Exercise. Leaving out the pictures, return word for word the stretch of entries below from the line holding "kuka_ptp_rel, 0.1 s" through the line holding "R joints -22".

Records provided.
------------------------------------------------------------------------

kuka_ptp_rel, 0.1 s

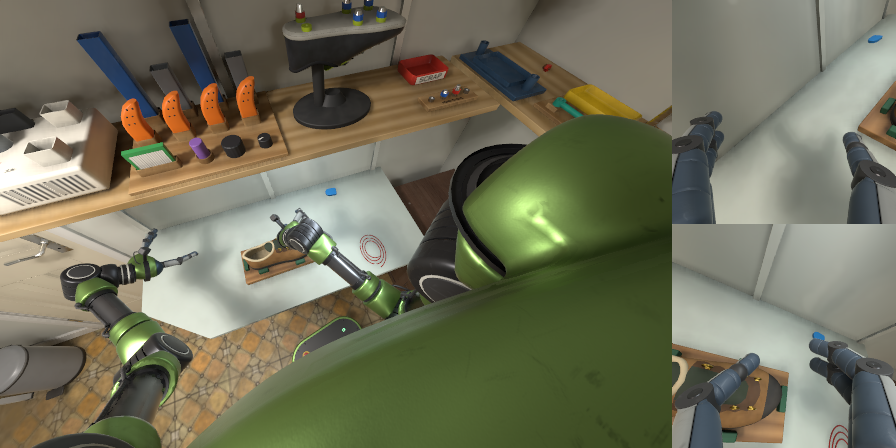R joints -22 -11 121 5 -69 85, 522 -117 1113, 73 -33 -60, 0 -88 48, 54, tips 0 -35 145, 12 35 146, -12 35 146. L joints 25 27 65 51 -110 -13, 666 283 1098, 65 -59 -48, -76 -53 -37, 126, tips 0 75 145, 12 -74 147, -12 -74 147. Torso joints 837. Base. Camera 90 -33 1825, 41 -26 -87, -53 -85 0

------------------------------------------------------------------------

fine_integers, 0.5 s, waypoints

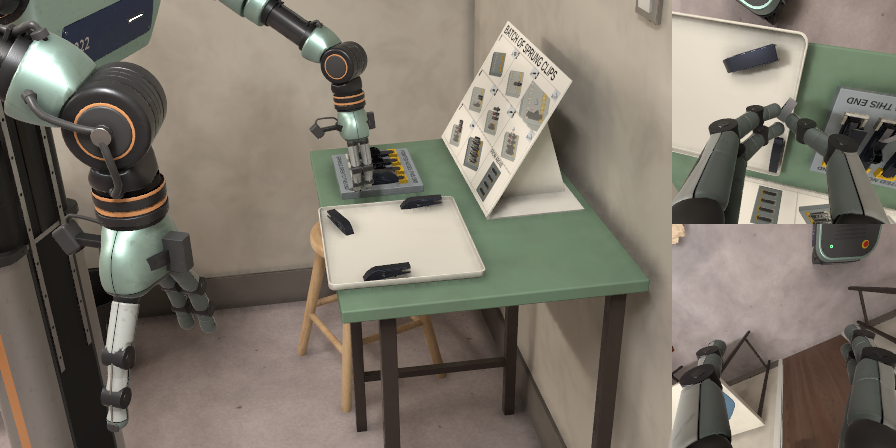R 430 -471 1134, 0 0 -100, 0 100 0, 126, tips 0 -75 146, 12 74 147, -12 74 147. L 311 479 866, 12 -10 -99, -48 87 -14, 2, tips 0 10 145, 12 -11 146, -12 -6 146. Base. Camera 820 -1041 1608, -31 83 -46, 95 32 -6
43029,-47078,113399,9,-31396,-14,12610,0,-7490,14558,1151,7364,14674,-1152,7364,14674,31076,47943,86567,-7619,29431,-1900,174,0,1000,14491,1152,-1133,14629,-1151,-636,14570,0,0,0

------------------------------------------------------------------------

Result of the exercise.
kuka_ptp_rel, 0.1 s

R joints -22 -11 121 5 -69 85, 522 -117 1113, 73 -33 -60, 0 -88 48, 54, tips 0 -35 145, 12 35 146, -12 35 146. L joints 25 27 65 51 -110 -13, 666 283 1098, 65 -59 -48, -76 -53 -37, 126, tips 0 75 145, 12 -74 147, -12 -74 147. Torso joints 837. Base. Camera 90 -33 1825, 41 -26 -87, -53 -85 0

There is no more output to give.